Более близким из рассматриваемых предшественников нам может показаться древний грек. Сократ, насколько мне помнится, разлегся уже не под сакурой, а в сени тенистого платана, соблазняя собой юного Федра, прошу прощения, своим интеллектом… Но минули, к сожалению, те времена, когда мифическое мировоззрение человека позволяло столь многое. Современный человек — «человек принципа», хотя сам с трудом представляет себе, что это такое — этот его загадочный «принцип». Впрочем, он верит в него искренне и, мало того, настаивает на том, что раз «он (этот принцип) есть» (как будто он видел принципы гуляющими летним днем в парке), значит (?), «его следует придерживаться». Но я отвлекся. Итак, в наш индивидуалистичный, интровертированный век, век, когда в голове каждого царит какая-то немыслимая система принципов, не конгруэнтная аналогичной системе другого, техника диалога неприемлема. Один из наших соотечественников — Владимир Соловьев — попробовал возродить платоновскую традицию, но безуспешно (я имею в виду его «Три разговора», которые он написал, стилизируясь под Платона).

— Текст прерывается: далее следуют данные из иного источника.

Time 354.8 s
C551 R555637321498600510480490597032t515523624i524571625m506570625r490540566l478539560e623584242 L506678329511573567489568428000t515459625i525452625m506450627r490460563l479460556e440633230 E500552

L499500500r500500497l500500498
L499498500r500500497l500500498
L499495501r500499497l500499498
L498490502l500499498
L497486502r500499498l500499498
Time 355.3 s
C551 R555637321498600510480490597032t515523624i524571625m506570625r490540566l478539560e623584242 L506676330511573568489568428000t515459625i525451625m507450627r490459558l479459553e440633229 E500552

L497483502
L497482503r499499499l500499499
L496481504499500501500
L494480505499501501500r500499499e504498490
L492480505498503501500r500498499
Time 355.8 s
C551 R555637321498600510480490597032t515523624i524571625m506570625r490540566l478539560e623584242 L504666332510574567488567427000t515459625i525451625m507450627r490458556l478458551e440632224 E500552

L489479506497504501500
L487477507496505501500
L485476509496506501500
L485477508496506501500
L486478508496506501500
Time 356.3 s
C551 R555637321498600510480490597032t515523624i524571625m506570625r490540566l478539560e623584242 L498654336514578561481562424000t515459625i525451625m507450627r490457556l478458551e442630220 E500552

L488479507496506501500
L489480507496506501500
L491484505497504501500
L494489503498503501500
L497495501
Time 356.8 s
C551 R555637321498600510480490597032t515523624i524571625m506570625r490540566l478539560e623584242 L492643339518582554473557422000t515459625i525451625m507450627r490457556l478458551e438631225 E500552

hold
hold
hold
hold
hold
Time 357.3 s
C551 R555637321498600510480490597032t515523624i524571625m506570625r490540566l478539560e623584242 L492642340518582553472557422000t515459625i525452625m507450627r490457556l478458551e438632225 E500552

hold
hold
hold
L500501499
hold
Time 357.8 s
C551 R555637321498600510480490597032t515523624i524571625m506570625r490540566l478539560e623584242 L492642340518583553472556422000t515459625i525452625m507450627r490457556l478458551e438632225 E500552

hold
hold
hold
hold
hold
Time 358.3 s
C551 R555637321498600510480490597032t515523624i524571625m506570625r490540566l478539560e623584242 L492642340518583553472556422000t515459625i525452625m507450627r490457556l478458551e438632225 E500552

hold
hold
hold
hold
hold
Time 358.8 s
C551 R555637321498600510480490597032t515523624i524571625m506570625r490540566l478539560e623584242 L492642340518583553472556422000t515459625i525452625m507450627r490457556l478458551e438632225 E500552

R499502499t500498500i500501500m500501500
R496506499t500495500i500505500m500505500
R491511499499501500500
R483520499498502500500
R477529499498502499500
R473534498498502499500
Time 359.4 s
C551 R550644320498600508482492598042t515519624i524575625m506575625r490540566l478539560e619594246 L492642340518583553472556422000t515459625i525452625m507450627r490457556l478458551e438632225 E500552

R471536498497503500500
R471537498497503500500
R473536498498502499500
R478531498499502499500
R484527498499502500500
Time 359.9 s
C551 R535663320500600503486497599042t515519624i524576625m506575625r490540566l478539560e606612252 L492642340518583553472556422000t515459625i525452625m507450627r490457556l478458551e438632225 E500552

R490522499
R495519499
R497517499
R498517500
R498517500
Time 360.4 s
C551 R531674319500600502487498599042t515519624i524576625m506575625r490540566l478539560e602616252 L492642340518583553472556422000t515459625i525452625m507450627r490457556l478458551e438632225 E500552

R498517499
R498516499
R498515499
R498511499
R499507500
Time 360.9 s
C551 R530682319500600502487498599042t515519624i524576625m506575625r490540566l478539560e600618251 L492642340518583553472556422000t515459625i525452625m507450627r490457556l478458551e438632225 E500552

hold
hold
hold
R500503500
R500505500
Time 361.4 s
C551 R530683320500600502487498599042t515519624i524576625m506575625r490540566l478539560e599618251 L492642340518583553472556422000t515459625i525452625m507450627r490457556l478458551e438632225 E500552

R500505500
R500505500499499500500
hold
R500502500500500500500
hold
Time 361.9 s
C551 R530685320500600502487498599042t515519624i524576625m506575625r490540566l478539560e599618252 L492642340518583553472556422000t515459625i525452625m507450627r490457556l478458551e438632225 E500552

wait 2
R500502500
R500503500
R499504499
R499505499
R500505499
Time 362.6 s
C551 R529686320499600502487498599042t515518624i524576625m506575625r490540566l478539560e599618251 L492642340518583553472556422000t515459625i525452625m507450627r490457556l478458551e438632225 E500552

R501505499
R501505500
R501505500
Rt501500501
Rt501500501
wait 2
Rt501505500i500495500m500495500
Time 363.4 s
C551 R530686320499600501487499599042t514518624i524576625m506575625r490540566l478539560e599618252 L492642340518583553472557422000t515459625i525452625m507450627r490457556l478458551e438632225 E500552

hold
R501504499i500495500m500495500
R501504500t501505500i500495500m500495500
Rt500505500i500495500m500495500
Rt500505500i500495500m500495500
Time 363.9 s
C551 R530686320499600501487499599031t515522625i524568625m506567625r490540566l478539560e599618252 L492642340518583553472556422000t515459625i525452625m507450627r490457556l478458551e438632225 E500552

Опыт Ходжи Насреддина для целей такого рода книги, дорогой читатель, к сожалению, также недостаточен, хотя и весьма поучителен. Нам с детства известен анекдот про пьяницу, который ищет медяк, потерянный на соседней улице, в луже под фонарем на этой, «потому что здесь светлее», но далеко не все знают, что это старая суфийская история. И такова незавидная участь большинства творений этой древней философской традиции — остаться в истории, но не свершить желаемого. А дело в том, что эти истории, к сожалению, как сказал бы желающий показаться умным философ (кстати, вы никогда не задумывались, почему большинство поздних философов пытались казаться умными, а Сократ прикидывался незнайкой?), «закрыто — системны» — в них поставлена точка, и именно эта точка есть та преграда, которая не пускает нас в мир мысли автора. Окольный же ее путь — путь этой мысли — уже к нашему сознаванию — неоправданно долог.

Семен Семеныч же фактически навязал мне иную технологию, за что я ему, признаться, и благодарен. Эту технологию я именовал истинным вопрошанием, поскольку, если мысль действительно индивидуальный, духовный и творческий акт, то чем, как ни глубоким и неторопливым самовопрошанием, можно достичь желаемых высот? Эта книжица — своеобразное изложение методологии открытой системы мировоззрения («философии») и мировосприятия («психологии»). Оную же ищут сейчас все здравомыслящие умы, но сложность последней заключается в том, что здесь недостаточно простой работы одного автора или же одного только чтения заинтересовавшегося лица — здесь должно быть постоянное вопрошание со стороны обоих! Истинное вопрошание в открытой системе — это процесс, результат которого не известен заранее, это критерий, определяющий истинную научность. Современный человек (особенно начиная с г — на Гегеля), желая показать изворотливость и гибкость своего ума, поступает иначе — он сначала придумывает ответ, а потом постольку — поскольку подыскивает к нему вопрос, однако же это не вопрошание, а интеллектуальное извращение.

Теперь о том, зачем тексты двух первых частей этого «самоучителя» озадачивают… В нашей обычной, натуральной, так сказать, жизни мы озадачиваемся лишь в преддверии шутки. Вспомни, как ты вслушиваешься в содержательную часть анекдота — постепенно сосредоточиваясь, все глубже и глубже проникая в ситуацию, предлагаемую рассказчиком. Оригинальный же поворот изложения, то есть собственно сама шутка, или же, иначе, ее кульминация, подобно разрушению плотины, выпускает на волю скопившиеся в нас массы внутреннего, интеллектуального напряжения, что и доставляет нам чувство сиюминутной радости. Собственно ради этой сиюминутной радости мы и шутим.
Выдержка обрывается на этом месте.